This document provides definitions to various terms related to text processing layout.
| Advance Advance width |
Advance width refers to the distance from
the beginning of one character on a printed display to the beginning of
the next character on the display. |
| Analysis | An analysis is a Microsoft term (though
not a Microsoft concept) which describes the properties of a run of
text. In particular, it is used to store information regarding the
bidirectional embedding levels of a run of text. A first step in the
text layout pipeline is to take a paragraph and identify runs of like
directionality and embedding level. An analysis stores this information. See http://www.unicode.org/reports/tr9/ |
| Ascent |
The ascent of a glyph is the distance from the base line to the
topmost portion of the glyph. The ascent of a font is the distance from
the baseline to the topmost portion of any glyph. See Descent. See http://en.wikipedia.org/wiki/Typeface for some related typographical concepts. |
| Baseline |
The baseline is the line upon which a string of text is drawn. For
horizontal text, it is at the bottom of the glyphs; for vertical text,
it goes through the center of glyphs. |
| Bidirectional Bidi |
Refers to text that when viewed flows in
two opposite directions, usually left-to-right and right-to-left. See http://en.wikipedia.org/wiki/Bi-directional_text See http://www.unicode.org/reports/tr9/ |
| Break | A point within text that is a natural splitting point. There are paragraph breaks which split paragraphs, line breaks which split lines, sentence breaks which split sentences, word breaks which split words, and charater breaks which split divisible characters. |
| Caps height | The height of capital letters in a font above the baseline, not including any diacritics that may be above them. |
| Character | A character is an atomic unit of a
written language. Consists of letters, Asian ideograms, numerals,
punctuation, etc. In computer systems, the term 'character' is somewhat
ambiguous. See http://en.wikipedia.org/wiki/Grapheme |
| Character set | A character set is an assignment of
glyphs to numerical values (e.g. A == 65). ASCII is a character set, as
is Chinese Big 5. Unicode specifies a single unified character set with
each character called a "code point." See http://en.wikipedia.org/wiki/Character_encoding |
| ClearType | ClearType is the name of a Microsoft technology used to improve the appearance of text drawn on LCD displays. It works by using the individual red, green, and blue components of an LCD screen pixel as if they were independent pixels. |
| Cluster | A cluster is a contiguous set of characters that combine together in a single glyph cell and are considered one indivisible unit. A simple example is the cluster of a and ` together as à. Complex scripts have more complex examples. |
| Condensed Type | A narrower version of the normal width of a typeface. For example, Arial Narrow is a condensed variation of Arial. |
| Code page |
A code page is for all practical purposes the same as a character set.

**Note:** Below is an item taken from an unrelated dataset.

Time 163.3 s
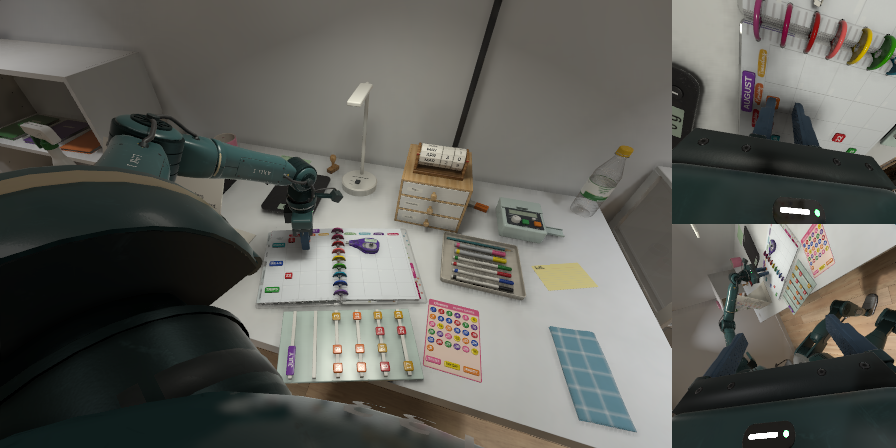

The term "code page" is Microsoft-specific. |
| Code point |
A Unicode character value. A code point is a specific term used by the
Unicode standard which serves to avoid confusion over the difference
between what is a character and what is a glyph. See http://en.wikipedia.org/wiki/ISO_10646 |
| Complex script |
A complex script has at least one of the following attributes:
Bidirectional rendering refers to the script's ability to handle text that reads both left-to-right and right-to-left. For example, in the bidirectional rendering of Arabic, the default reading direction for text is right-to-left, but for some numbers it is left-to-right. Processing a complex script must account for the difference between the logical (keystroke) order and the displayed order of the glyphs on the screen. Additionally, processing must properly deal with caret movement and cursor hit testing. The mapping between screen position and a character index requires knowledge of font metrics and the layout algorithm. Contextual shaping occurs when a script's characters change shape depending on the characters that surround them. This occurs in English cursive writing ("handwriting") when a lowercase "l" changes shape depending on the character that precedes it such as an "a" (connects low to the "l") or an "o" (connects high). Arabic is a script that exhibits contextual shaping. Combining characters (ligatures) are characters that join into one character when placed together. One example is the "ae" combination in English; it is sometimes represented by a single character. Arabic is a script that has many combining characters. Specialized word break and justification refers to scripts that have complex rules for dividing words between lines or justifying text on a line. Thai is such a script. Filtering out invalid character combinations occurs when a language does not allow certain character combinations. Thai is such a script. |
| Coverage |
Coverage refers to the support a font has for the gamut of characters.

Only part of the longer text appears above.